I'm not at all worried about what happened in '99. We all learned from that. We are past it, we are moving forward and we will continue the process what was started in 2002 at The Belfry. We are going to have a great, challenging, competitive match. And I'm sure that Bernhard and I will converse about that constantly and we will see to it that that's the way the matches are played.
Q: If you don't mind shifting gears to 2003, is there some gratification, satisfaction, that there's so many 40-somethings having an impact and having a say in who wins tournament after tournament?
Hal Sutton: I absolutely. I was in Hartford, and watching Peter win Hartford, it was a special place in my heart for the 40-year-olds that are winning. It makes us all feel good with that happens.
Q: Just a further one about your meeting with Tiger, is it that you just don't know yet how much he cares about the Ryder Cup; are you curious to be sure that he cares as much as you and lots of other people do?
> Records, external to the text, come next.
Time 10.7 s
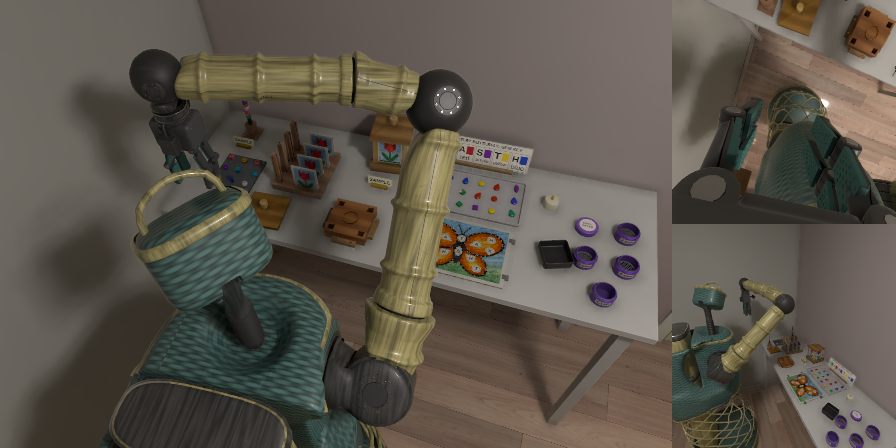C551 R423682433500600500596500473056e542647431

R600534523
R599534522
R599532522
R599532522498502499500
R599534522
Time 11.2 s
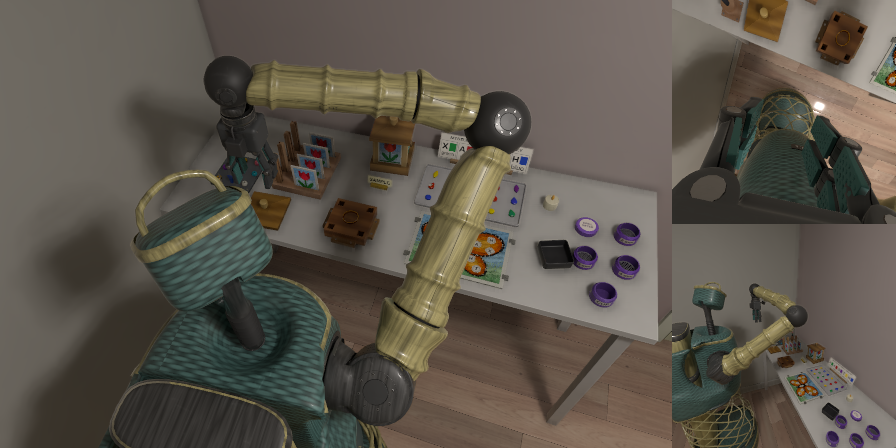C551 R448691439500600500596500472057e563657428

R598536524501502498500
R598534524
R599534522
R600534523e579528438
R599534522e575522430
Hal Sutton: No. I don't have any doubt about how much Tiger cares. This man cares every time he puts that peg in the ground. I mean, if there's a person in the world that doubts how much Tiger Woods cares, then he doesn't understand the game very much, he doesn't have a feel for the game. The man does not like to lose. (Laughs). So I don't have any doubt in the world about how Tiger Woods feels.
Q: What's it going to be like to possibly have a guy from your hometown, David Toms -- I believe he's sixth in the standings right now -- but he's likely to be on the team. He doesn't have a personality like you, a fiery personality, but what does David Toms bring to a Ryder Cup team?
Hal Sutton: David Toms played his heart out in the last Ryder Cup, 2002. He's a great player. He's a quiet leader, and he would be anybody's dream as an addition to the team.
So he is sixth in standings right now, and I'm sure he will add points to that pretty much every week that he plays.
Julius Mason: Thank you very much, Mr. Sutton.